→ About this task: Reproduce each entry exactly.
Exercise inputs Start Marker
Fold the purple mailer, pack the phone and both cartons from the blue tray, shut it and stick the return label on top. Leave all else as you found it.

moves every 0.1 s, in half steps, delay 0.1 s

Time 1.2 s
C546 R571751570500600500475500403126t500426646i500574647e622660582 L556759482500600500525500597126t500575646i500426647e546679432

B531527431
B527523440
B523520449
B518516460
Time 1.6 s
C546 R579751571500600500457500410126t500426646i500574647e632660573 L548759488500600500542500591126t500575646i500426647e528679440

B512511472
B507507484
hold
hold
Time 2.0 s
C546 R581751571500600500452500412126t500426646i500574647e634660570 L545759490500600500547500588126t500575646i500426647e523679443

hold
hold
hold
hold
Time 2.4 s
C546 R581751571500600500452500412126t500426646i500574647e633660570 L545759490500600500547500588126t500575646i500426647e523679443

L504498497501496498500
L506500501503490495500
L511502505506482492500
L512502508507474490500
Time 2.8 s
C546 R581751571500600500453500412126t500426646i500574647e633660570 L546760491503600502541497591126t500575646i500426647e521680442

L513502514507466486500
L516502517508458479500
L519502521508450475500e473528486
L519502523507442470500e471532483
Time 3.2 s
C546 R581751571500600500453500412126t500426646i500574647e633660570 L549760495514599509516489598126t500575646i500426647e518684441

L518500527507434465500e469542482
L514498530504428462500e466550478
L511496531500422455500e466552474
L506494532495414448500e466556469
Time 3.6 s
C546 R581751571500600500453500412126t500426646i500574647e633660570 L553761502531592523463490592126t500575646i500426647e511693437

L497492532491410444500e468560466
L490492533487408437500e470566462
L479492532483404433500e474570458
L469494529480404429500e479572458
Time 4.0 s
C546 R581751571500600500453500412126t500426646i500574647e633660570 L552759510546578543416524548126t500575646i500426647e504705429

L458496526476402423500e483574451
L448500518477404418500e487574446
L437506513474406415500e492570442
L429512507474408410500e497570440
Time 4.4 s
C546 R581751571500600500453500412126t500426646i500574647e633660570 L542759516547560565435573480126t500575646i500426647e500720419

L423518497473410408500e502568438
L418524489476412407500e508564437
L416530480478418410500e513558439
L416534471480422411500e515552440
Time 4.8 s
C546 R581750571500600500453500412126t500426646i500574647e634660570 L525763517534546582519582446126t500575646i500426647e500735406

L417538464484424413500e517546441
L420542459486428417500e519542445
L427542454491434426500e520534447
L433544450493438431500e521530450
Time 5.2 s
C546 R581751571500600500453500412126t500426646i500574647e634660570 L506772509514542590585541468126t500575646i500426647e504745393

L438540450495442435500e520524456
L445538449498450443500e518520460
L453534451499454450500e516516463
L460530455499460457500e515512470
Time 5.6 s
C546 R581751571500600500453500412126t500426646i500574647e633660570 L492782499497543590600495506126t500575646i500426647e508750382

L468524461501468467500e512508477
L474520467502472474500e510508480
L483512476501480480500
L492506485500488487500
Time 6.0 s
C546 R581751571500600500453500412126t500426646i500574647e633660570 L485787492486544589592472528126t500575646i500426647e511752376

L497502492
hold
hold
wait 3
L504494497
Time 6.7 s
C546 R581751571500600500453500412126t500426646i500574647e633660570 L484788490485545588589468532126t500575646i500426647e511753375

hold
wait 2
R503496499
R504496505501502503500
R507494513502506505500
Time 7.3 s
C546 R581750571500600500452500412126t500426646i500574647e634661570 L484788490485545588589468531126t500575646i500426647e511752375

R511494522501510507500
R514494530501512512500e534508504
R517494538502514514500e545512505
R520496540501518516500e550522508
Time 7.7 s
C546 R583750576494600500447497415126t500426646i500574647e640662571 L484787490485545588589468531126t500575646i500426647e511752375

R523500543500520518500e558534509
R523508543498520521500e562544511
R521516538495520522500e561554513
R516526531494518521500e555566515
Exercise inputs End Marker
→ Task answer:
Fold the purple mailer, pack the phone and both cartons from the blue tray, shut it and stick the return label on top. Leave all else as you found it.

moves every 0.1 s, in half steps, delay 0.1 s

Time 1.2 s
C546 R571751570500600500475500403126t500426646i500574647e622660582 L556759482500600500525500597126t500575646i500426647e546679432

B531527431
B527523440
B523520449
B518516460
Time 1.6 s
C546 R579751571500600500457500410126t500426646i500574647e632660573 L548759488500600500542500591126t500575646i500426647e528679440

B512511472
B507507484
hold
hold
Time 2.0 s
C546 R581751571500600500452500412126t500426646i500574647e634660570 L545759490500600500547500588126t500575646i500426647e523679443

hold
hold
hold
hold
Time 2.4 s
C546 R581751571500600500452500412126t500426646i500574647e633660570 L545759490500600500547500588126t500575646i500426647e523679443

L504498497501496498500
L506500501503490495500
L511502505506482492500
L512502508507474490500
Time 2.8 s
C546 R581751571500600500453500412126t500426646i500574647e633660570 L546760491503600502541497591126t500575646i500426647e521680442

L513502514507466486500
L516502517508458479500
L519502521508450475500e473528486
L519502523507442470500e471532483
Time 3.2 s
C546 R581751571500600500453500412126t500426646i500574647e633660570 L549760495514599509516489598126t500575646i500426647e518684441

L518500527507434465500e469542482
L514498530504428462500e466550478
L511496531500422455500e466552474
L506494532495414448500e466556469
Time 3.6 s
C546 R581751571500600500453500412126t500426646i500574647e633660570 L553761502531592523463490592126t500575646i500426647e511693437

L497492532491410444500e468560466
L490492533487408437500e470566462
L479492532483404433500e474570458
L469494529480404429500e479572458
Time 4.0 s
C546 R581751571500600500453500412126t500426646i500574647e633660570 L552759510546578543416524548126t500575646i500426647e504705429

L458496526476402423500e483574451
L448500518477404418500e487574446
L437506513474406415500e492570442
L429512507474408410500e497570440
Time 4.4 s
C546 R581751571500600500453500412126t500426646i500574647e633660570 L542759516547560565435573480126t500575646i500426647e500720419

L423518497473410408500e502568438
L418524489476412407500e508564437
L416530480478418410500e513558439
L416534471480422411500e515552440
Time 4.8 s
C546 R581750571500600500453500412126t500426646i500574647e634660570 L525763517534546582519582446126t500575646i500426647e500735406

L417538464484424413500e517546441
L420542459486428417500e519542445
L427542454491434426500e520534447
L433544450493438431500e521530450
Time 5.2 s
C546 R581751571500600500453500412126t500426646i500574647e634660570 L506772509514542590585541468126t500575646i500426647e504745393

L438540450495442435500e520524456
L445538449498450443500e518520460
L453534451499454450500e516516463
L460530455499460457500e515512470
Time 5.6 s
C546 R581751571500600500453500412126t500426646i500574647e633660570 L492782499497543590600495506126t500575646i500426647e508750382

L468524461501468467500e512508477
L474520467502472474500e510508480
L483512476501480480500
L492506485500488487500
Time 6.0 s
C546 R581751571500600500453500412126t500426646i500574647e633660570 L485787492486544589592472528126t500575646i500426647e511752376

L497502492
hold
hold
wait 3
L504494497
Time 6.7 s
C546 R581751571500600500453500412126t500426646i500574647e633660570 L484788490485545588589468532126t500575646i500426647e511753375

hold
wait 2
R503496499
R504496505501502503500
R507494513502506505500
Time 7.3 s
C546 R581750571500600500452500412126t500426646i500574647e634661570 L484788490485545588589468531126t500575646i500426647e511752375

R511494522501510507500
R514494530501512512500e534508504
R517494538502514514500e545512505
R520496540501518516500e550522508
Time 7.7 s
C546 R583750576494600500447497415126t500426646i500574647e640662571 L484787490485545588589468531126t500575646i500426647e511752375

R523500543500520518500e558534509
R523508543498520521500e562544511
R521516538495520522500e561554513
R516526531494518521500e555566515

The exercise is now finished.